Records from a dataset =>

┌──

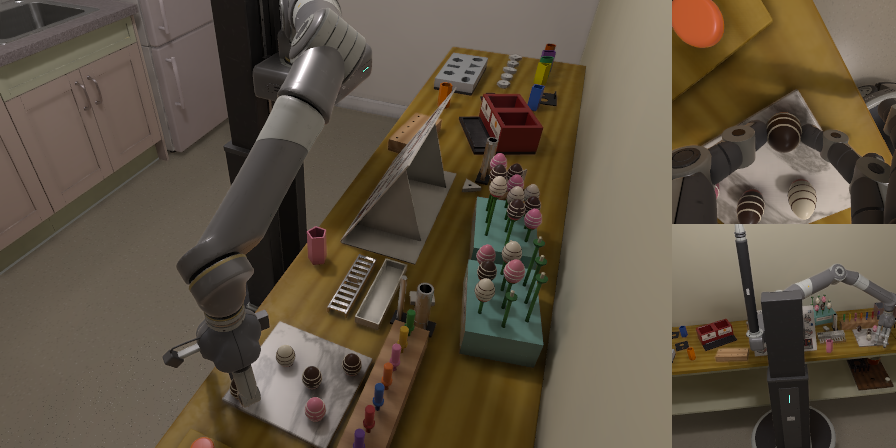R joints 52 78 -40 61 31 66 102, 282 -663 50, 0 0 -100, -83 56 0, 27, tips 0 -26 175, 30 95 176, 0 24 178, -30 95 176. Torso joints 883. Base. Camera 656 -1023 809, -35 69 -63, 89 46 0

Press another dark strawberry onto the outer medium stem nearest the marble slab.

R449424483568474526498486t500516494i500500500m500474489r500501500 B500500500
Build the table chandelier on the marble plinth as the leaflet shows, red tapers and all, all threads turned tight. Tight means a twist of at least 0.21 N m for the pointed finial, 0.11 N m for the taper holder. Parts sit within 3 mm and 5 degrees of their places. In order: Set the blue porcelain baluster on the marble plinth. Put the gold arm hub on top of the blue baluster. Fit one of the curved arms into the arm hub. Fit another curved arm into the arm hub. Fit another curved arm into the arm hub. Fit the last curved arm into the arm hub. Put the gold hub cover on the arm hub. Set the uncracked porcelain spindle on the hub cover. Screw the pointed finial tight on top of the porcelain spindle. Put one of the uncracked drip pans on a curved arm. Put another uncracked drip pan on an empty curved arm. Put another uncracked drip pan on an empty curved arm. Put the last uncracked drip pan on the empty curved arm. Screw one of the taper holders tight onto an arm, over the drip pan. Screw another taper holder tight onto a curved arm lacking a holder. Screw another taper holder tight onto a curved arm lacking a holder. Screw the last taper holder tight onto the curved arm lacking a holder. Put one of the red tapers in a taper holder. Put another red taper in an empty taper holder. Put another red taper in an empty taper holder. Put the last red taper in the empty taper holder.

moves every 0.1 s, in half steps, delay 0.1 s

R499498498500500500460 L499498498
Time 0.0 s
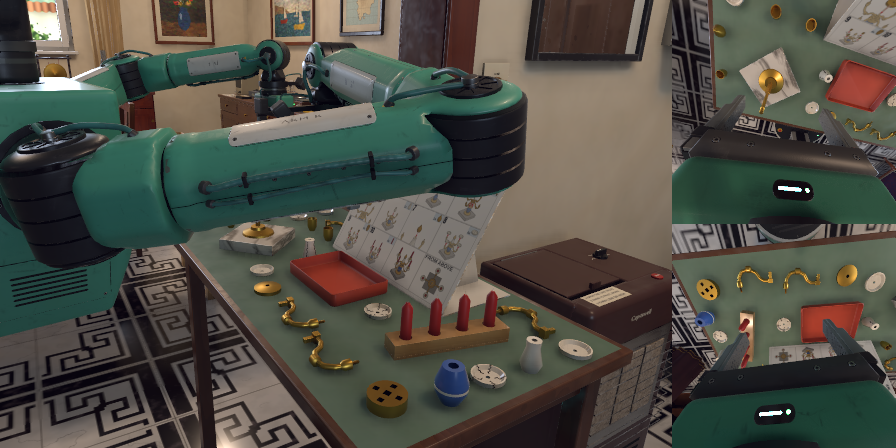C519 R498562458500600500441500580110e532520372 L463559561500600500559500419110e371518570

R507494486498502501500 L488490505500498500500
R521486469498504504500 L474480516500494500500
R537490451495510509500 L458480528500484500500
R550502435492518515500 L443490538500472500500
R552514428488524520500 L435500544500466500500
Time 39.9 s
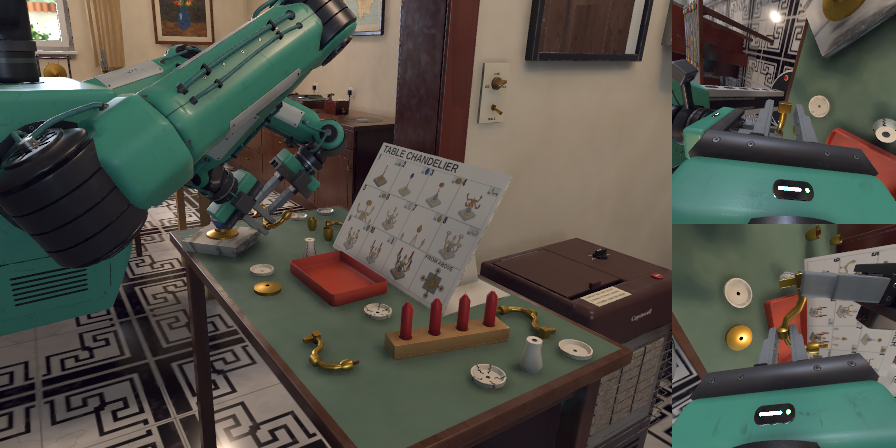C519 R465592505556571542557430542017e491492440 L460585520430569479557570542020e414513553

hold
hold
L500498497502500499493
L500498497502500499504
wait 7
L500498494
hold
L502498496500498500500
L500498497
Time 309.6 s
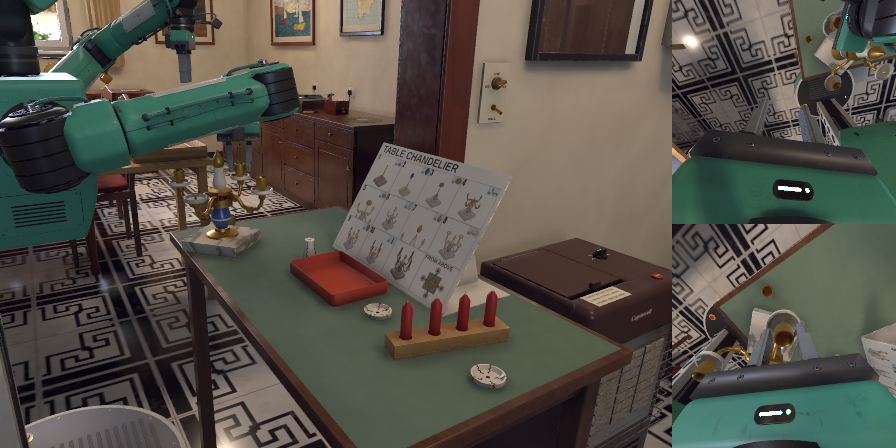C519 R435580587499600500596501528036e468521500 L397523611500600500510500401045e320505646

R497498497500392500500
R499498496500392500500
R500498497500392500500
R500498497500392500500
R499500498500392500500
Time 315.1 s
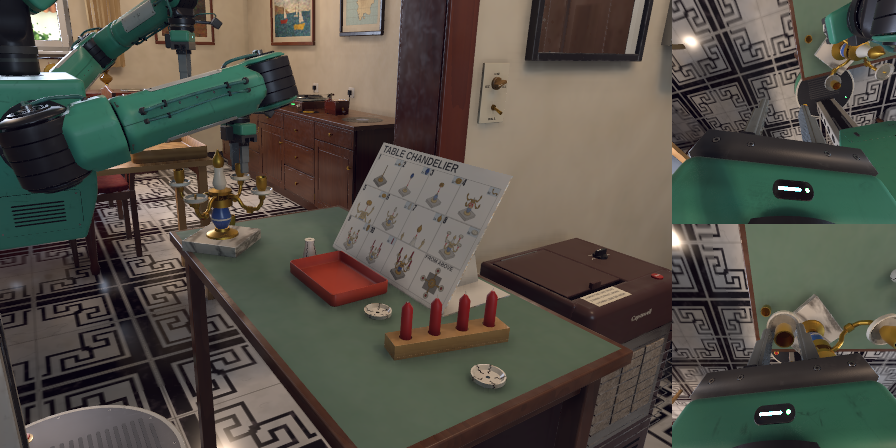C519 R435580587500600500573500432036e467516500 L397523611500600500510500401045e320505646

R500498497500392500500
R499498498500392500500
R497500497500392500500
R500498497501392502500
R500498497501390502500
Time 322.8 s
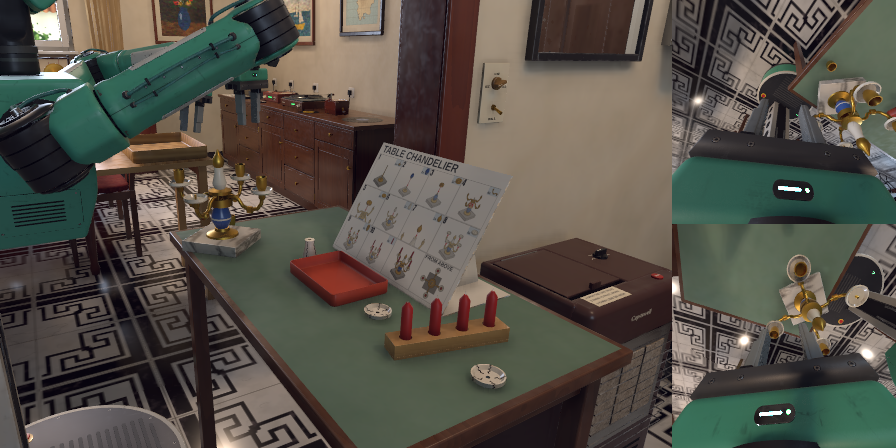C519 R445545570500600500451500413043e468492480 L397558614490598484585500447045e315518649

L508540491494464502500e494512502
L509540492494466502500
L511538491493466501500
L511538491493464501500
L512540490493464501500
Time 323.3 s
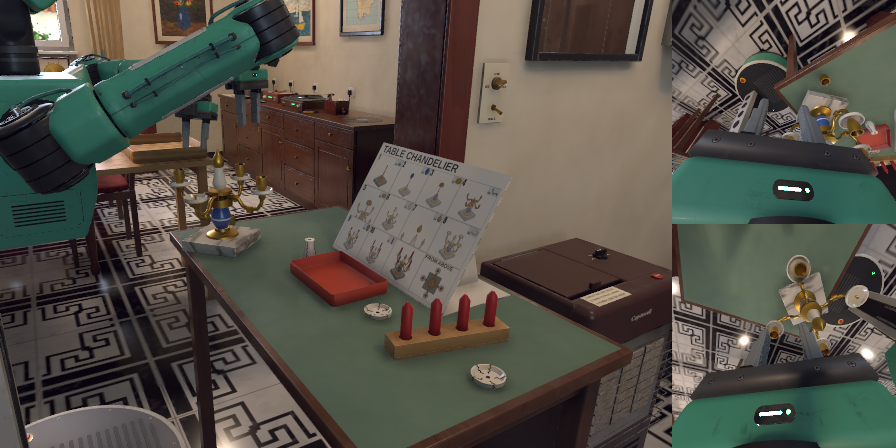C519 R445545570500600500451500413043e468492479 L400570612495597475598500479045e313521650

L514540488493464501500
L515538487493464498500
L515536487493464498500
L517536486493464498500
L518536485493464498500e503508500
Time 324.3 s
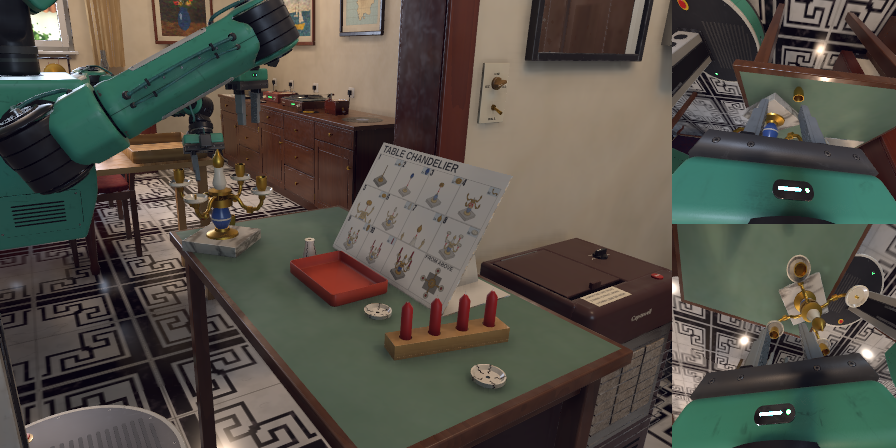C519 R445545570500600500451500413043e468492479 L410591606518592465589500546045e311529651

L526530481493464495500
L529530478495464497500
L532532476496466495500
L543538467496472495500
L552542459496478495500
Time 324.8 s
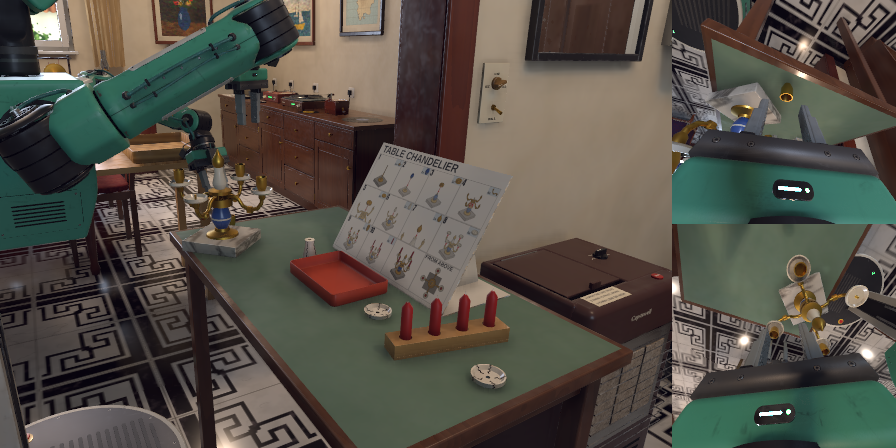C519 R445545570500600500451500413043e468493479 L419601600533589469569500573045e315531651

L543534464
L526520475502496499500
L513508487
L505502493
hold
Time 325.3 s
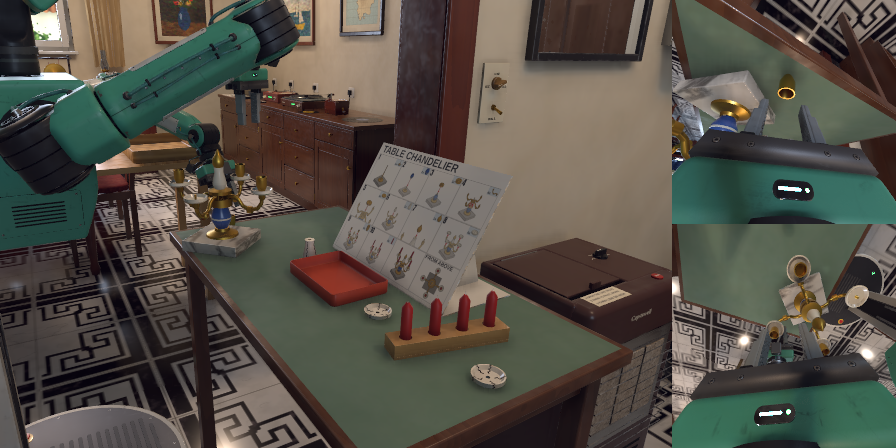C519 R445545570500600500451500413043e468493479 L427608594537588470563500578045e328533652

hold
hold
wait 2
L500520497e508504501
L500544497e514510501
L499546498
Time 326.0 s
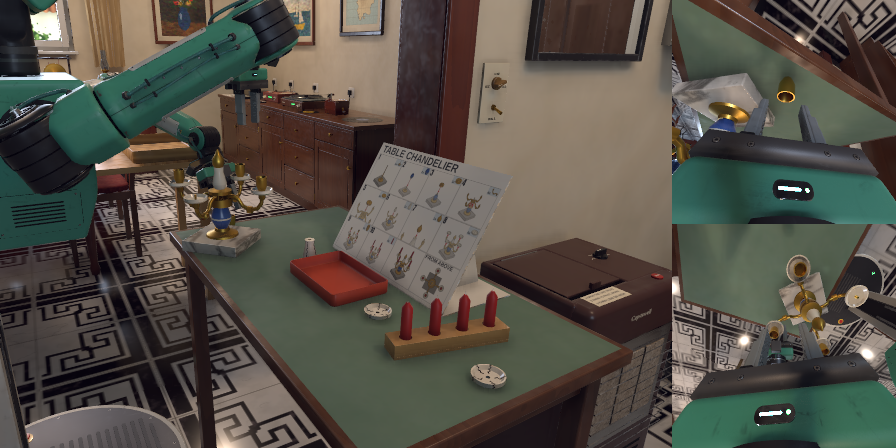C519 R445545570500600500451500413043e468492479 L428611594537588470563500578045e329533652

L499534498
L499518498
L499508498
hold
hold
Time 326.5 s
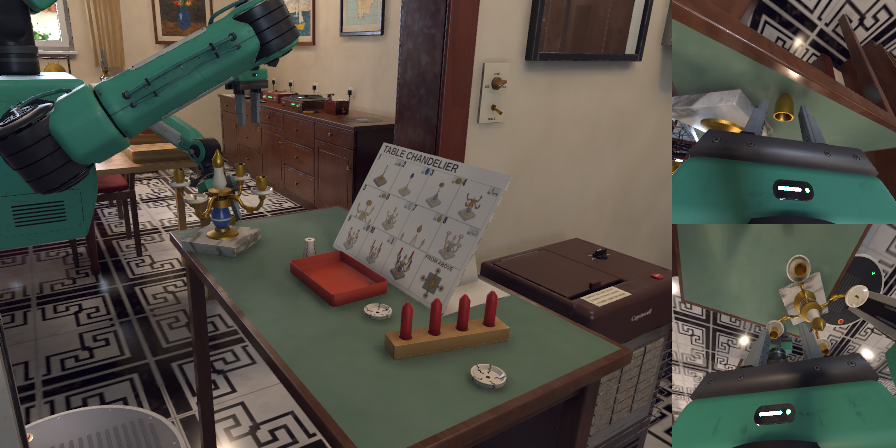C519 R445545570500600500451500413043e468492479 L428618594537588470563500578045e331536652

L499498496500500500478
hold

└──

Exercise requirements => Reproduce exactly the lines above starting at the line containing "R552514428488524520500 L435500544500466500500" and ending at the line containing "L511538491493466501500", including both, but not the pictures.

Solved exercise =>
R552514428488524520500 L435500544500466500500
Time 39.9 s
C519 R465592505556571542557430542017e491492440 L460585520430569479557570542020e414513553

hold
hold
L500498497502500499493
L500498497502500499504
wait 7
L500498494
hold
L502498496500498500500
L500498497
Time 309.6 s
C519 R435580587499600500596501528036e468521500 L397523611500600500510500401045e320505646

R497498497500392500500
R499498496500392500500
R500498497500392500500
R500498497500392500500
R499500498500392500500
Time 315.1 s
C519 R435580587500600500573500432036e467516500 L397523611500600500510500401045e320505646

R500498497500392500500
R499498498500392500500
R497500497500392500500
R500498497501392502500
R500498497501390502500
Time 322.8 s
C519 R445545570500600500451500413043e468492480 L397558614490598484585500447045e315518649

L508540491494464502500e494512502
L509540492494466502500
L511538491493466501500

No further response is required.